To celebrate the successful opening of NOI, the organizers have prepared a sushi banquet. Xiao G and Xiao W, as participants of NOI, have also been invited to the sushi banquet.
At the banquet, the organizers provide $n-1$ different types of sushi, numbered $1, 2, 3, \dots, n-1$, where the $i$-th type of sushi has a deliciousness of $i+1$ (i.e., the deliciousness ranges from $2$ to $n$).
Now, Xiao G and Xiao W each wish to choose some types of sushi to taste. They define a tasting scheme as "disharmonious" if and only if: there exists a sushi with deliciousness $x$ among the types Xiao G tastes, and a sushi with deliciousness $y$ among the types Xiao W tastes, such that $x$ and $y$ are not coprime.
Xiao G and Xiao W wish to count the total number of "harmonious" sushi tasting schemes (modulo a given positive integer $p$).
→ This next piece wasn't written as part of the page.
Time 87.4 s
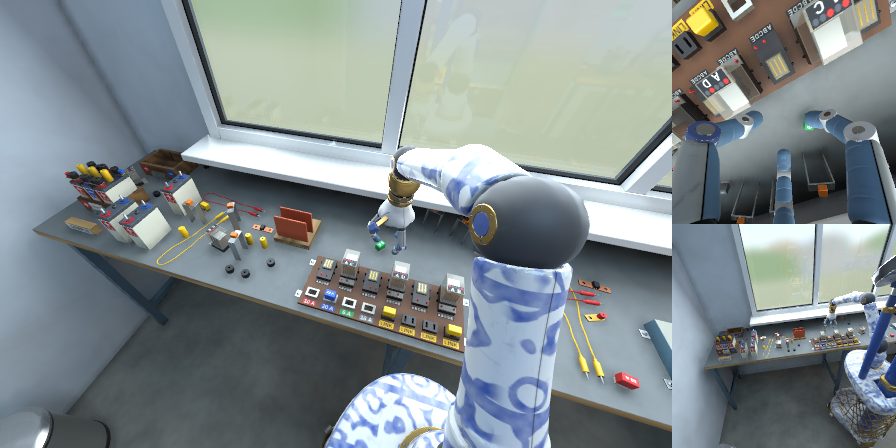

Note that a person may choose to eat no sushi at all.
Input
The first line contains two positive integers $n$ and $p$, separated by a single space, representing that there are $n$ types of sushi (with deliciousness up to $n$), and the final number of harmonious schemes should be taken modulo $p$.
Output
Output a single integer representing the result of the required number of schemes modulo $p$.
Constraints
| Test Case ID | $n$ Range | Constraints |
|---|---|---|
| 1 | $2 \le n \le 30$ | $0 < p \le 10,000,000,000$ |
| 2 | $2 \le n \le 30$ | |
| 3 | $2 \le n \le 30$ | |
| 4 | $2 \le n \le 100$ | |
| 5 | $2 \le n \le 100$ | |
| 6 | $2 \le n \le 200$ | |
| 7 | $2 \le n \le 200$ | |
| 8 | $2 \le n \le 200$ | |
| 9 | $2 \le n \le 500$ | |
| 10 | $2 \le n \le 500$ |
Examples
Input 1
3 10000
Output 1
9
Input 2
4 10000
Output 2
21
Input 3
100 100000000
Output 3
3107203